By Shannon Hayes
Shannon Hayes owns and operates Sap Bush Hollow Farm with three generations of her family in the Northern Catskills of Upstate New York. Her weekly podcast, The Hearth of Sap Bush Hollow, centers around raising her family and their life on the farm. This personal essay is adapted from the April 18, 2021, podcast entitled Saoirse’s Choice. It captures a day that Shannon and her young daughter Saoirse selected lambs from their farm for the butcher.
I recognized something important in my ability to shift my gaze. To carry on my family’s business, I needed to practice both ways of seeing—the beast gaze and the feast gaze. The beast gaze lets me view the animal as a creature entitled to care and respect; the feast gaze lets me clearly see what sustains this farm.

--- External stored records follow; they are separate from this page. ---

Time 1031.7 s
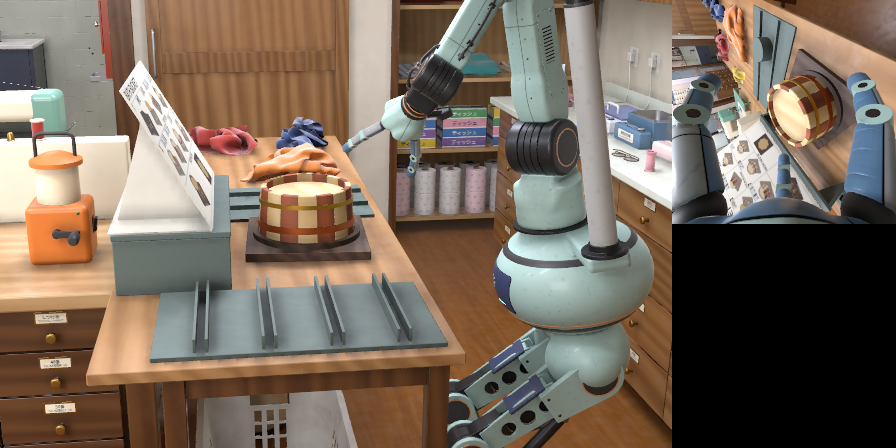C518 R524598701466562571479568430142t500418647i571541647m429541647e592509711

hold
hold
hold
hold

I’m using my double gaze this afternoon. My daughter, Saoirse, 17, and I have come down to the farm to help Dad load lambs for the butcher. I stand with him and look out at this flock, delighted. There’s not a single animal here that won’t make for exquisite meat. Saoirse and Jenn, our farm apprentice, climb in to the pen with us, and Mom stands outside, watching. Dad reaches out and pulls one from the flock.
“She’s beautiful,” Mom exclaims. “She should be kept for breeding.” Dad lets that one go. I reach for a ram. “That’s got a white tag,” Dad says. “You can’t take anything with white tags.”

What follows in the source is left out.